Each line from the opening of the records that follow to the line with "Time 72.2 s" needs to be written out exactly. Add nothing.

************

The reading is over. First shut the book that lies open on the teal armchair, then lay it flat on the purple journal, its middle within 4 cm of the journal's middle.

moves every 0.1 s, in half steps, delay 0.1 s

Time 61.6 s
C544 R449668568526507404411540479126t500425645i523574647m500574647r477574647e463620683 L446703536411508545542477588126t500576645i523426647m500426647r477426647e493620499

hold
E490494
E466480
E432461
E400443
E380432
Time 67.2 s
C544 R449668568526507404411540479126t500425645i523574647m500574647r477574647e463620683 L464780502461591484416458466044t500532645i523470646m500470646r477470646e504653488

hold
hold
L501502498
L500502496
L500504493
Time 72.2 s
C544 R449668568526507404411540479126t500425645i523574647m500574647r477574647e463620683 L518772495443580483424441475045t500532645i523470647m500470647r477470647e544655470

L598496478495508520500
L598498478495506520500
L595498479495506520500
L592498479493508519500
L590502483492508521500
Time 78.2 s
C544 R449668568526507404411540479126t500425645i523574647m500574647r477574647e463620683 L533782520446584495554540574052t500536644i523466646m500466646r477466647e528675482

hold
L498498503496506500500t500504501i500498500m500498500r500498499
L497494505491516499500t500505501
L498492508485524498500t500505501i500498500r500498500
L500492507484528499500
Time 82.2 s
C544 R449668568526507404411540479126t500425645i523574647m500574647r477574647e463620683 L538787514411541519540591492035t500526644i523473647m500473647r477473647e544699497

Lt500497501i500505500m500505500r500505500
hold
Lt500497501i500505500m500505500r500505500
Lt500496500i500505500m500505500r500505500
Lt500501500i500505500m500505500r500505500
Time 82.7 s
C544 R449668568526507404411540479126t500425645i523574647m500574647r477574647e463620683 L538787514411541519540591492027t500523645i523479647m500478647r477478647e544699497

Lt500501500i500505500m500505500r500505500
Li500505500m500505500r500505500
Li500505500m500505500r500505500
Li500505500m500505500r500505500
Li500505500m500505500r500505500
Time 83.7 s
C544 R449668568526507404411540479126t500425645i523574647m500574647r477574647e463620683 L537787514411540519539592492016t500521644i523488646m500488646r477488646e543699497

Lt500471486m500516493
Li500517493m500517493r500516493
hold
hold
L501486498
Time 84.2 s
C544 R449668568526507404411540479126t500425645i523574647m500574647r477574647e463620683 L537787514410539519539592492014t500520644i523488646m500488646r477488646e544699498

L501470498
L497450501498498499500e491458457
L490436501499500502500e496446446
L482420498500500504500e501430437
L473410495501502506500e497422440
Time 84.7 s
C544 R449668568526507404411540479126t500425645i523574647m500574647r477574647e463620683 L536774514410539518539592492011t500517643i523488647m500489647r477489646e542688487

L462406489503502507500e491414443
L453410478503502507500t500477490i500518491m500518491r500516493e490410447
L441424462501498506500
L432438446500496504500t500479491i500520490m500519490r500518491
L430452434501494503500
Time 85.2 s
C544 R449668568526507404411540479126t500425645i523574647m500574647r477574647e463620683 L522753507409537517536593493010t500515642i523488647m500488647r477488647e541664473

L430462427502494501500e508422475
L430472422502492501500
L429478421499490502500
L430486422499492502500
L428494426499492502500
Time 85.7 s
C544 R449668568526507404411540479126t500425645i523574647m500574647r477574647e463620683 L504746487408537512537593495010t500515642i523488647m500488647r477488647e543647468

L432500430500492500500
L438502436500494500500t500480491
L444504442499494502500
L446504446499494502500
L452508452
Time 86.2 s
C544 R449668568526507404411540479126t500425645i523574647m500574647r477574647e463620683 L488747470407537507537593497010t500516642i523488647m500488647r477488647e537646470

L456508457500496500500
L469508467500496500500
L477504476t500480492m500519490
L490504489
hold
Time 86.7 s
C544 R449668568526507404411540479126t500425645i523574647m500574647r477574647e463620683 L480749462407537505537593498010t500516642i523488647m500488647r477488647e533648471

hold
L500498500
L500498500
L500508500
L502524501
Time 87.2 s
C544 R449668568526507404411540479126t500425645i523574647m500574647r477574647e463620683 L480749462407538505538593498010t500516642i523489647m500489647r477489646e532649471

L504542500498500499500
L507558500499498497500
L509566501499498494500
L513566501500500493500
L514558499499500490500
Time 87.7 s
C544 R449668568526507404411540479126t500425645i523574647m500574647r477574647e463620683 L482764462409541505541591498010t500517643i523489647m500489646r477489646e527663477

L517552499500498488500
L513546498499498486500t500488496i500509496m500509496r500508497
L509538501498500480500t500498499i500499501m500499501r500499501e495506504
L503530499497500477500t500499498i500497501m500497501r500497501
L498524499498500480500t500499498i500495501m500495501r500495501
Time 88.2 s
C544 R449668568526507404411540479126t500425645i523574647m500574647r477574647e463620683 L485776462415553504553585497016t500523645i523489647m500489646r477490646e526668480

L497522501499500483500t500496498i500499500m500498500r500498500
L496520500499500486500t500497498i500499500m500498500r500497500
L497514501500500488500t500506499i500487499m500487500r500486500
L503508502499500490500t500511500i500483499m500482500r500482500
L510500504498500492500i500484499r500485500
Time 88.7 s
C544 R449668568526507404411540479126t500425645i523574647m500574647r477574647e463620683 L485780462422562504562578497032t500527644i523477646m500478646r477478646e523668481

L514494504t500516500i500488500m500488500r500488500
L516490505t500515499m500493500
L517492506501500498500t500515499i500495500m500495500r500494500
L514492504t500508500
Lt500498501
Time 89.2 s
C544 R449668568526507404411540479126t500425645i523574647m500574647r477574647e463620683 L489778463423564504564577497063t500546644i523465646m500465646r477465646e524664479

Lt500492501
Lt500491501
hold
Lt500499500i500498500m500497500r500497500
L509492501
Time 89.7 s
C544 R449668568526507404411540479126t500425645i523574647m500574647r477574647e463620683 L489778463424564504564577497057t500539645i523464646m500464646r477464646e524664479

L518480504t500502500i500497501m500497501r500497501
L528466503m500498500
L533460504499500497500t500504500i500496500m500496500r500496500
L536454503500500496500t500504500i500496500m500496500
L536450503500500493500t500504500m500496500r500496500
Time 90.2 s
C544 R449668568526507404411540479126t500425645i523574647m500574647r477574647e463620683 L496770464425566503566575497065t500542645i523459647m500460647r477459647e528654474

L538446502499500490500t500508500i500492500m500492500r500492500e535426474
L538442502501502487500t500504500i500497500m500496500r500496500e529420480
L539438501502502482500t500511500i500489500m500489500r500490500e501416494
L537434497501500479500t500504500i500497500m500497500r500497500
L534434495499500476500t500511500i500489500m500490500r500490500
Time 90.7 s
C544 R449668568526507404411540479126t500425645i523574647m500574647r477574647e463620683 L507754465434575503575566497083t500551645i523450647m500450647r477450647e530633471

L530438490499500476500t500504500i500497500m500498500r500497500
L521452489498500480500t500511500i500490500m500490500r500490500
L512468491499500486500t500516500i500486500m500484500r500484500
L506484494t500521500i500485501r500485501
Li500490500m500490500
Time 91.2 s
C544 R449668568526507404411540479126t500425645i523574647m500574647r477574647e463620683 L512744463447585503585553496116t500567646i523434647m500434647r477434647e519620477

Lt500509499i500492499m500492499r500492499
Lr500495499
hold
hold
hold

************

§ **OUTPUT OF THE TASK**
The reading is over. First shut the book that lies open on the teal armchair, then lay it flat on the purple journal, its middle within 4 cm of the journal's middle.

moves every 0.1 s, in half steps, delay 0.1 s

Time 61.6 s
C544 R449668568526507404411540479126t500425645i523574647m500574647r477574647e463620683 L446703536411508545542477588126t500576645i523426647m500426647r477426647e493620499

hold
E490494
E466480
E432461
E400443
E380432
Time 67.2 s
C544 R449668568526507404411540479126t500425645i523574647m500574647r477574647e463620683 L464780502461591484416458466044t500532645i523470646m500470646r477470646e504653488

hold
hold
L501502498
L500502496
L500504493
Time 72.2 s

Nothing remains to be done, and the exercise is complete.